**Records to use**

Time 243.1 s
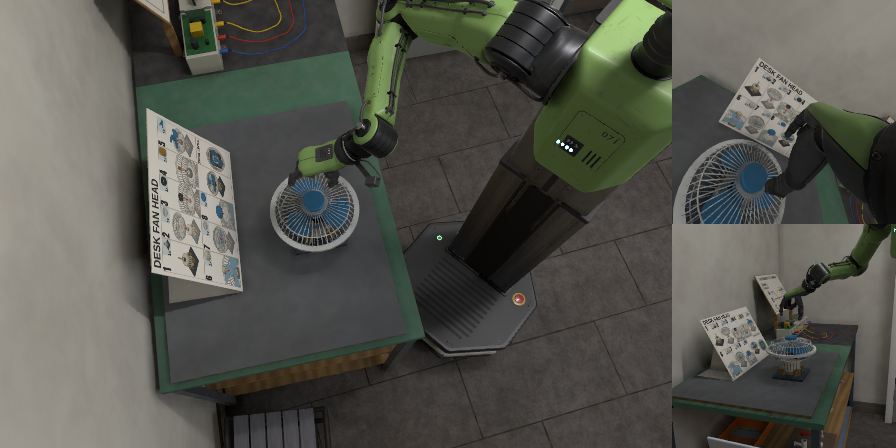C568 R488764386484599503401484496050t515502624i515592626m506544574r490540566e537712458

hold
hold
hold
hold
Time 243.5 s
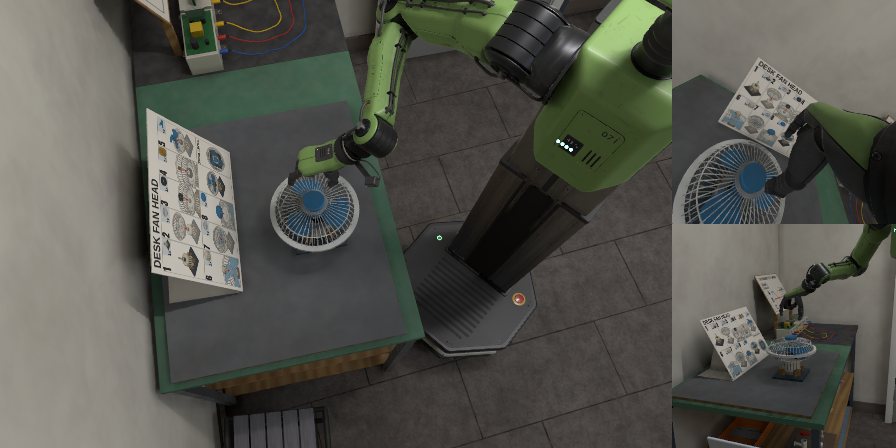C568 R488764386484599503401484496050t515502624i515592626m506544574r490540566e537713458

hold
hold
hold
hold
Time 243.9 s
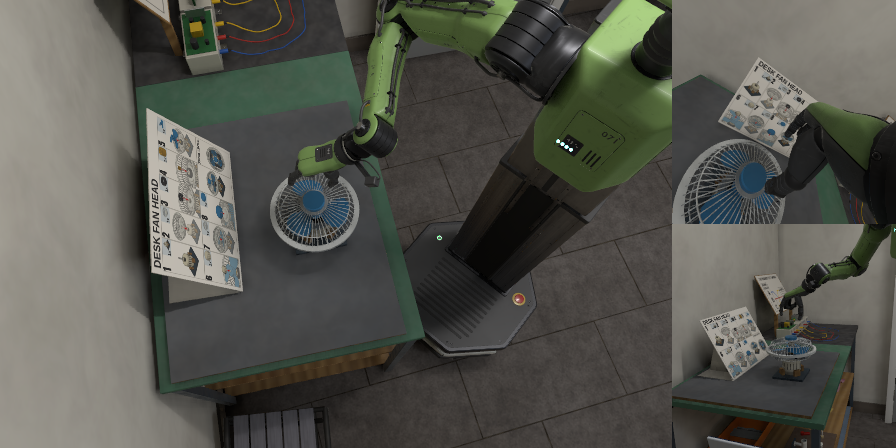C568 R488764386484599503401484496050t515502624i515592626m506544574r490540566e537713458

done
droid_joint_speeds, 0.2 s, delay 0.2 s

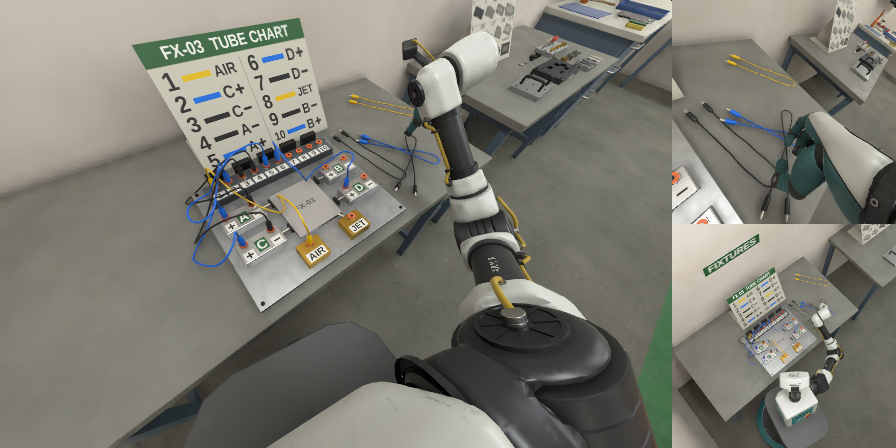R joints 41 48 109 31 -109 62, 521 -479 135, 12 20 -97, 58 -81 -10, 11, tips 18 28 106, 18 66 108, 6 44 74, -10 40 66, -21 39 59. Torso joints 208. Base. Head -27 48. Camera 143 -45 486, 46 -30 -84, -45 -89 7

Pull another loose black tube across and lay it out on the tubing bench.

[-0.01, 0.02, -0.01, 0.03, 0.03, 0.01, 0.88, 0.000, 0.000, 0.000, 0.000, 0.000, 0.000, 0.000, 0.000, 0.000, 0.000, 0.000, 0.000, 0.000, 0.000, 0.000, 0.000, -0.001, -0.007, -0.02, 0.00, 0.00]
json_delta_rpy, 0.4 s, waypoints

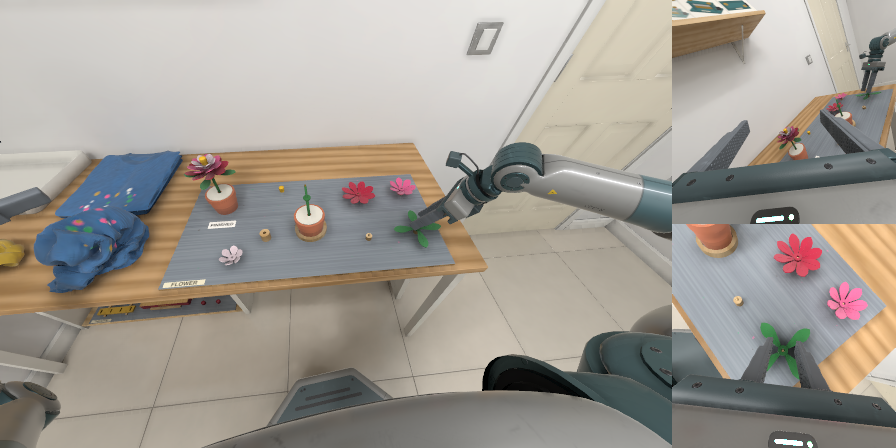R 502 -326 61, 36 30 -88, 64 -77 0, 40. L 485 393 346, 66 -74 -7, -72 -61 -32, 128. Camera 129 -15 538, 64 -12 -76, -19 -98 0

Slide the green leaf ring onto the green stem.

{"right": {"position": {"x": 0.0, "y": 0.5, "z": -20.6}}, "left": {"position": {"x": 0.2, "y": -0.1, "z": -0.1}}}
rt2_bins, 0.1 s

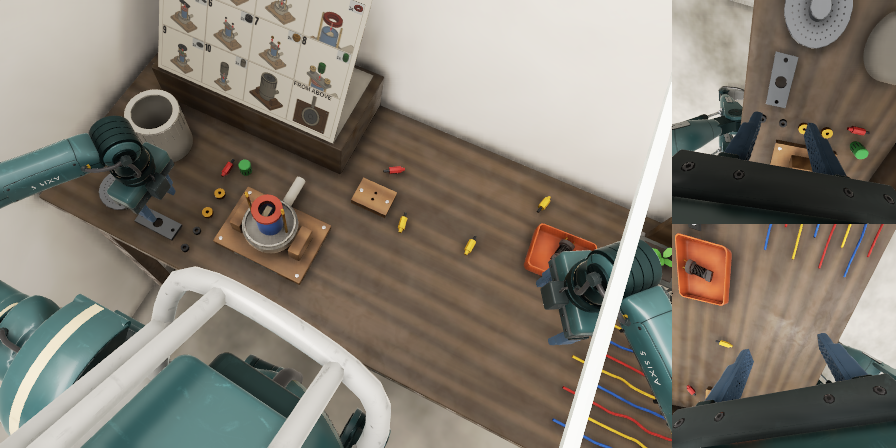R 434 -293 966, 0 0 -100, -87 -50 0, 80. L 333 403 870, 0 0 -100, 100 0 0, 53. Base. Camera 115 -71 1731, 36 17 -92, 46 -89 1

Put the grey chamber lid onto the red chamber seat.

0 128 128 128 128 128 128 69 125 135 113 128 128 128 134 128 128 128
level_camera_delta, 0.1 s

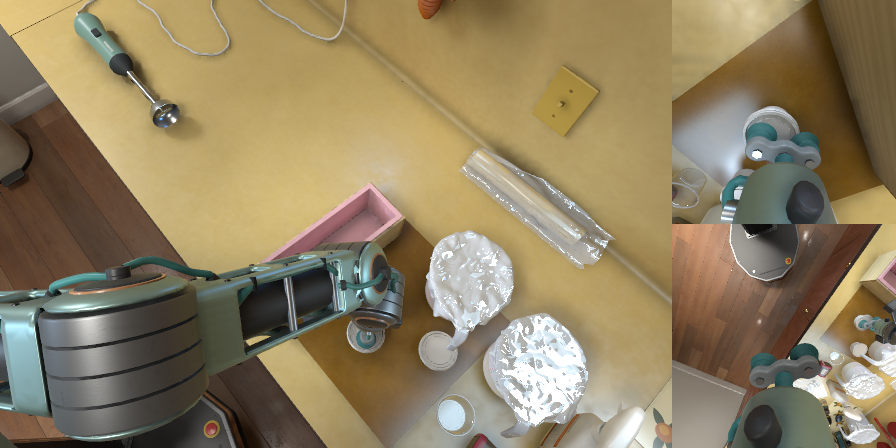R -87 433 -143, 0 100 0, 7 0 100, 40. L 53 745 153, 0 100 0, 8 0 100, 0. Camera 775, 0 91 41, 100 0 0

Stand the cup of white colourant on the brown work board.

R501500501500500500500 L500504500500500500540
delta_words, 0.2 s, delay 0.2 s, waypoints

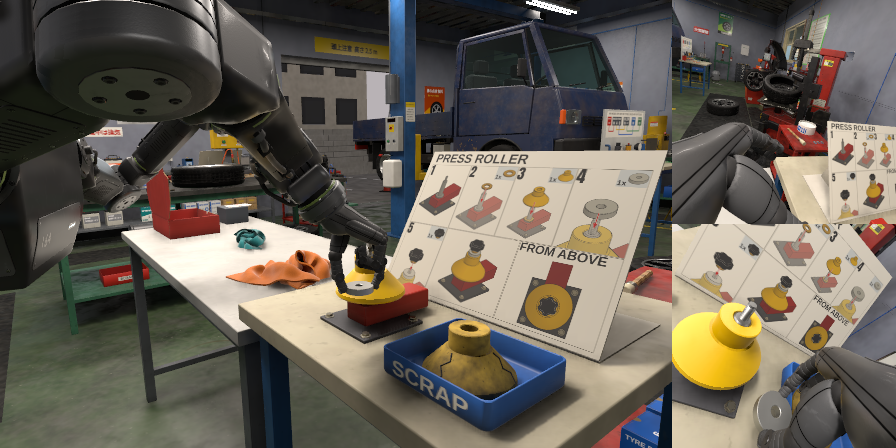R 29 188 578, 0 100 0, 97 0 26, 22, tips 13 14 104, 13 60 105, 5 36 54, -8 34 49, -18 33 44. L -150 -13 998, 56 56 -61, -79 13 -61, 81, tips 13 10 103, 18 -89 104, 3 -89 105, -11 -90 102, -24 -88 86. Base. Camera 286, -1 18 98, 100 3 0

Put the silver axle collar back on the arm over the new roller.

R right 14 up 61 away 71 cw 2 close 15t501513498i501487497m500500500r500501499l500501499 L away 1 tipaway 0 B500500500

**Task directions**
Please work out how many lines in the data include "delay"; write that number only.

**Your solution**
2